CAPE CANAVERAL, Fla. — Four decades after landing men on the moon, NASA is returning to Earth's orbiting companion, this time with a set of robotic twins that will measure lunar gravity while chasing one another in circles.
By creating the most precise lunar gravity map ever, scientists hope to figure out what's beneath the lunar surface, all the way to the core. The orbiting probes also will help pinpoint the best landing sites for future explorers, whether human or mechanical.
Near-identical twins Grail-A and Grail-B — short for Gravity Recovery and Interior Laboratory — are due to blast off Thursday aboard an unmanned rocket.
Although launched together, the two washing machine-size spacecraft will separate an hour into the flight and travel independently to the moon.
It will be a long, roundabout trip — three to four months — because of the small Delta II rocket used to boost the spacecraft. NASA's Apollo astronauts used the mighty Saturn V rocket, which covered the approximately 240,000 miles to the moon in a mere three days.
NASA's Grail twins will travel more than 2 million miles to get to the moon under this slower but more economical plan.
The mission, from start to finish, costs $496 million.
The moon's appeal is universal.
"Nearly every human who's every lived has looked up at the moon and admired it," said Massachusetts Institute of Technology planetary scientist Maria Zuber, Grail's principal investigator. "The moon has played a really central role in the human imagination and the human psyche."
Since the Space Age began in 1957, 109 missions have targeted the moon, 12 men have walked its surface during six landings, and 842 pounds of rock and soil have been brought back to Earth and are still being analyzed.

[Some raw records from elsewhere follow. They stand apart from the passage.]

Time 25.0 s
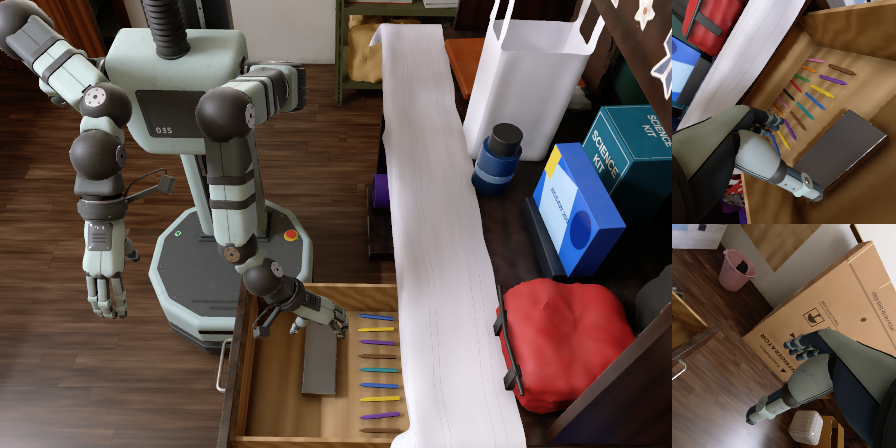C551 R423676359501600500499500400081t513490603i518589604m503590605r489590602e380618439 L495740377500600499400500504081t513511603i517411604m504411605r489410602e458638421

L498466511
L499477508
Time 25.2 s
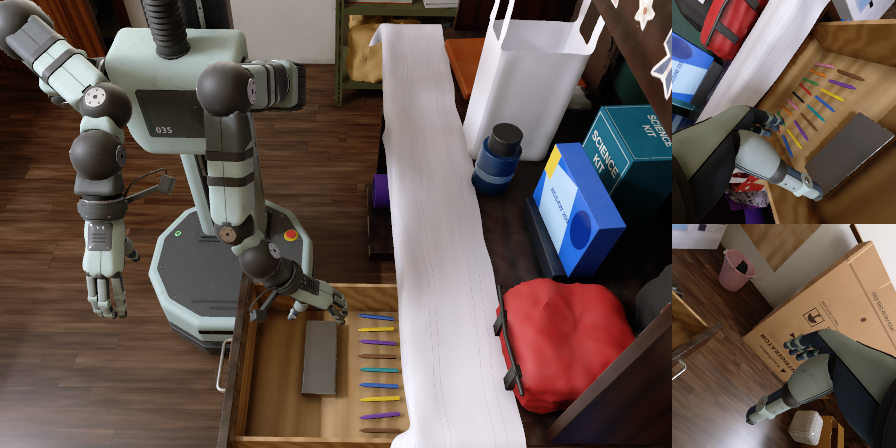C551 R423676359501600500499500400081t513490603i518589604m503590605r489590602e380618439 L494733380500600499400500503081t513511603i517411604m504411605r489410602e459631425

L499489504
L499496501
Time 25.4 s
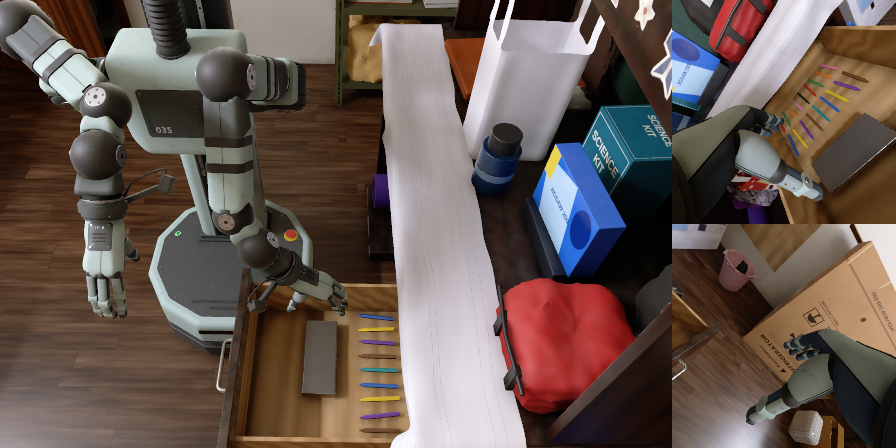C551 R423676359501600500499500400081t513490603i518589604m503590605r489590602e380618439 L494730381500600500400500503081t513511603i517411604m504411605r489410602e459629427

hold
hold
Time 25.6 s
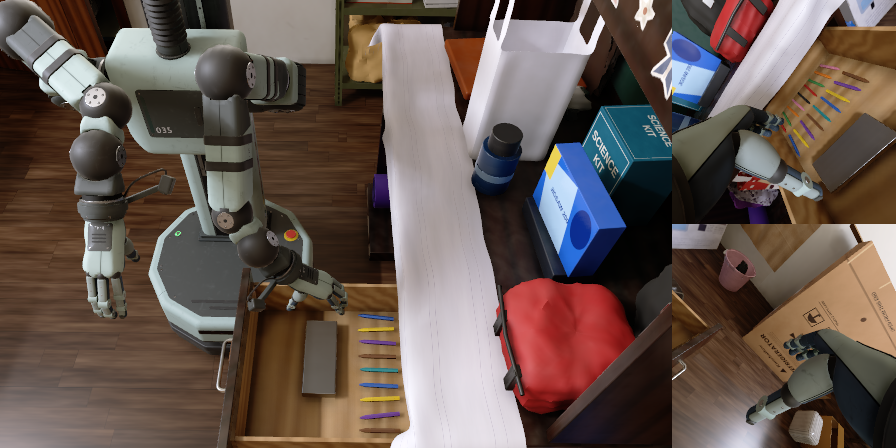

Three spacecraft currently are orbiting the moon and making science observations. A plan to return astronauts to the moon was nixed in favor of an asteroid and Mars.
Despite all the exploration, scientists still don't know everything about the moon, Zuber noted. For example, its formation still generates questions — Grail's findings should help explain its origin — and its far side is still mysterious.
"You would think having sent many missions to the moon we would understand the difference between the near side and the far side, but in fact we don't," she said.
Recent research suggests Earth may have had a second smaller moon that collided with our present moon, producing a mountainous region. The Grail mission may help flush out that theory, Zuber said.
Grail-A will arrive at the moon on New Year's Eve, followed by Grail-B on New Year's Day. They will go into orbit around the lunar poles and eventually wind up circling just 34 miles above the surface.
For nearly three months, the spacecraft will chase one another around the moon, meticulously flying in formation. The distance between the two probes will range from 40 miles to 140 miles. Radio signals bouncing between the twins will provide their exact locations, even on the far side of the moon.
Scientists will be able to measure even the slightest variations in the gap between orbiting Grail-A and Grail-B — every single second. These subtle changes will indicate shifting masses below or at the lunar surface: mountains in some places, enormous lava tubes and craters in others.
The moon actually has the most uneven gravitational field in the solar system, according to NASA. The moon's gravity is about one-sixth Earth's pull.
"We measure the velocity change between the two spacecraft to a couple of fractions of a tenth of a micron per second. It is an extremely accurate measurement that has to be made," Zuber said.
A tenth of a micron is about half the size of a red blood cell.
By the time their science mission ends in late spring, Grail-A and Grail-B will be within 10 miles of the lunar surface. Barring a change in plans, they will crash into the moon.
Each spacecraft holds one science instrument— for sending and receiving radio signals between the two — as well as a digital video camera system, MoonKAM, intended for use by middle school students worldwide. Sally Ride, the first American woman in space, and her science education company in San Diego is leading the photo-gathering effort. It's billed as "eyes on the moon for Earth's students."
This is NASA's second robotic mission to be launched since the end of the shuttle program in July. A probe named Juno is headed for Jupiter following an Aug. 5 liftoff.
NASA officials will be thrilled if Grail generates even a portion of the immense interest ignited by the Juno launch. A large crowd is expected at Cape Canaveral for Thursday's morning liftoff, which features a pair of split-second launch windows a half-hour apart.
"We're just delighted by the way the country is responding to these exciting missions," said Jim Green, director of NASA's planetary science division.